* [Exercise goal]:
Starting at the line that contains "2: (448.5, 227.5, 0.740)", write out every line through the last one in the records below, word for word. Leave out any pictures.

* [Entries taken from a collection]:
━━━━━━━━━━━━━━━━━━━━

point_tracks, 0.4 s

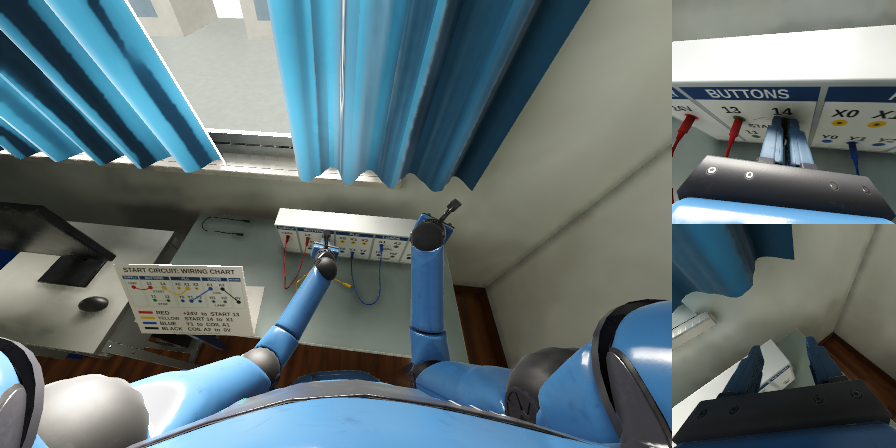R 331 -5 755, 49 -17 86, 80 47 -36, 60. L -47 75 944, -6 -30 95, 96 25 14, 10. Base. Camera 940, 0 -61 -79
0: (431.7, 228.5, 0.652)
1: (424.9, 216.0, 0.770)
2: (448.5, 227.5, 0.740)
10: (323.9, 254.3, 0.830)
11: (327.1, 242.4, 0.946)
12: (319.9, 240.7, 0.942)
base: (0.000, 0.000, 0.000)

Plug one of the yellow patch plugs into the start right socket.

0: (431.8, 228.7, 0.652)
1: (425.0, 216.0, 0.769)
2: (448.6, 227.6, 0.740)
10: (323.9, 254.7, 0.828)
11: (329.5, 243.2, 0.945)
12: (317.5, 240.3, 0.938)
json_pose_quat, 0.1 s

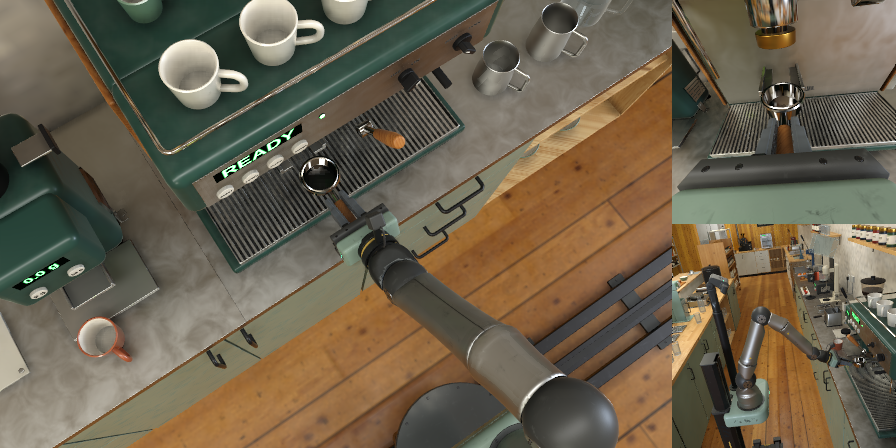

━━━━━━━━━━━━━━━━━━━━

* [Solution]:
2: (448.5, 227.5, 0.740)
10: (323.9, 254.3, 0.830)
11: (327.1, 242.4, 0.946)
12: (319.9, 240.7, 0.942)
base: (0.000, 0.000, 0.000)

Plug one of the yellow patch plugs into the start right socket.

0: (431.8, 228.7, 0.652)
1: (425.0, 216.0, 0.769)
2: (448.6, 227.6, 0.740)
10: (323.9, 254.7, 0.828)
11: (329.5, 243.2, 0.945)
12: (317.5, 240.3, 0.938)
json_pose_quat, 0.1 s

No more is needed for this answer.